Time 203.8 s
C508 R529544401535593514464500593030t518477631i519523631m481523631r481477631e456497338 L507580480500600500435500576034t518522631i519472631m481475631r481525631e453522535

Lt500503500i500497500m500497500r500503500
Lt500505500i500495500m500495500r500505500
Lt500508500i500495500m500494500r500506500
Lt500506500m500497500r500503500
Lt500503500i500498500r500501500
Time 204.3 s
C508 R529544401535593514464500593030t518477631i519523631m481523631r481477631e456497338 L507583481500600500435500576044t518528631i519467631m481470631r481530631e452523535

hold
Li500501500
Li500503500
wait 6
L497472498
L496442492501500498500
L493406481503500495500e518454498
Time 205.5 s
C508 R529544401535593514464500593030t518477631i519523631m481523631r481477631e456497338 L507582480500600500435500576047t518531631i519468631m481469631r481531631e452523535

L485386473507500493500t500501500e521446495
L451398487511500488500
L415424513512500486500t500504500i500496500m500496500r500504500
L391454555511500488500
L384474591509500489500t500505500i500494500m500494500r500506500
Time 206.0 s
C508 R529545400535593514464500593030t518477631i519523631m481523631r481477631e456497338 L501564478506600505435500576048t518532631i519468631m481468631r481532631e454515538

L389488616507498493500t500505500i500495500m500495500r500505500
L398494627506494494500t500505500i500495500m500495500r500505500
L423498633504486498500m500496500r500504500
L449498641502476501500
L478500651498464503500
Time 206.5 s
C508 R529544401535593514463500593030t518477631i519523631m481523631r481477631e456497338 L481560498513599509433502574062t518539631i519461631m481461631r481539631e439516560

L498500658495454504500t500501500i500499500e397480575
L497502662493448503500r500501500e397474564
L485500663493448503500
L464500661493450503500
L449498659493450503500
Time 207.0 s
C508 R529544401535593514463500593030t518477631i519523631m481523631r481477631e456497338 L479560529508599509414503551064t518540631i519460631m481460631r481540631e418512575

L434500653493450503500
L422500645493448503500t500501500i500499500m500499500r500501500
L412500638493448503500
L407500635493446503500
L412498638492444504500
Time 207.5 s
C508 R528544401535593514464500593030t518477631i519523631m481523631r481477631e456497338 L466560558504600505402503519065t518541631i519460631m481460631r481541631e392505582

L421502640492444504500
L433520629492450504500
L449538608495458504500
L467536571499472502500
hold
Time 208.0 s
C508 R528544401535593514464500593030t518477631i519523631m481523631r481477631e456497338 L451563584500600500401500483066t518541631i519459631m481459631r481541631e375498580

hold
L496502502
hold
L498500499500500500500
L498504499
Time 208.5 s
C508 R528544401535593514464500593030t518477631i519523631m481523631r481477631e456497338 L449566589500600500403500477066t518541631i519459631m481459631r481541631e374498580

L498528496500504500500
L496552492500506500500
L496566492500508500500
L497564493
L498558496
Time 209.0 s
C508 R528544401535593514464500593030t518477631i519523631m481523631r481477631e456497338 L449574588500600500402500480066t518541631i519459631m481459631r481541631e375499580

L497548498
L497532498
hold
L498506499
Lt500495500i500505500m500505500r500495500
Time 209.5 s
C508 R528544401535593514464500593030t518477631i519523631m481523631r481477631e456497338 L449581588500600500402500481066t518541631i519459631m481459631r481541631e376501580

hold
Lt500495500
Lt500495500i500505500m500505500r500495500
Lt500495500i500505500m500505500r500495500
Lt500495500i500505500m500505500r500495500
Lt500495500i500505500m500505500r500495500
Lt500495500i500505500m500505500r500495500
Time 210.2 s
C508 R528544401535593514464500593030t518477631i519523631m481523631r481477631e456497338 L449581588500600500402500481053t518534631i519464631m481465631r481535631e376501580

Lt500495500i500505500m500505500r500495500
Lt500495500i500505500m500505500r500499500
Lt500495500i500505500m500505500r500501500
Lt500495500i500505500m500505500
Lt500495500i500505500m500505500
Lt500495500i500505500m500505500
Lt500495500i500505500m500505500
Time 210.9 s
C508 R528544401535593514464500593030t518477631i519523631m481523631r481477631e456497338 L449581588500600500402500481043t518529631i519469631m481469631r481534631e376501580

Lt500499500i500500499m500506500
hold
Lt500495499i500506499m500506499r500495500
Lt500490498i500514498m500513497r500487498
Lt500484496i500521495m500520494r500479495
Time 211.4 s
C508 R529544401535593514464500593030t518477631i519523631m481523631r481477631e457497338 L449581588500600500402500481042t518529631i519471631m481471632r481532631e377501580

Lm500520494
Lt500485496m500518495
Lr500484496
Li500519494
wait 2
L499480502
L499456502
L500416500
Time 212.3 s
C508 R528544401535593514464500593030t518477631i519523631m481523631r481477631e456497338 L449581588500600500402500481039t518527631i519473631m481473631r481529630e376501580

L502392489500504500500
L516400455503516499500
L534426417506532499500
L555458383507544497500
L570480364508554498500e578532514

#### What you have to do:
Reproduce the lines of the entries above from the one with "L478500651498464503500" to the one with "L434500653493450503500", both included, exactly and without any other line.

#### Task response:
L478500651498464503500
Time 206.5 s
C508 R529544401535593514463500593030t518477631i519523631m481523631r481477631e456497338 L481560498513599509433502574062t518539631i519461631m481461631r481539631e439516560

L498500658495454504500t500501500i500499500e397480575
L497502662493448503500r500501500e397474564
L485500663493448503500
L464500661493450503500
L449498659493450503500
Time 207.0 s
C508 R529544401535593514463500593030t518477631i519523631m481523631r481477631e456497338 L479560529508599509414503551064t518540631i519460631m481460631r481540631e418512575

L434500653493450503500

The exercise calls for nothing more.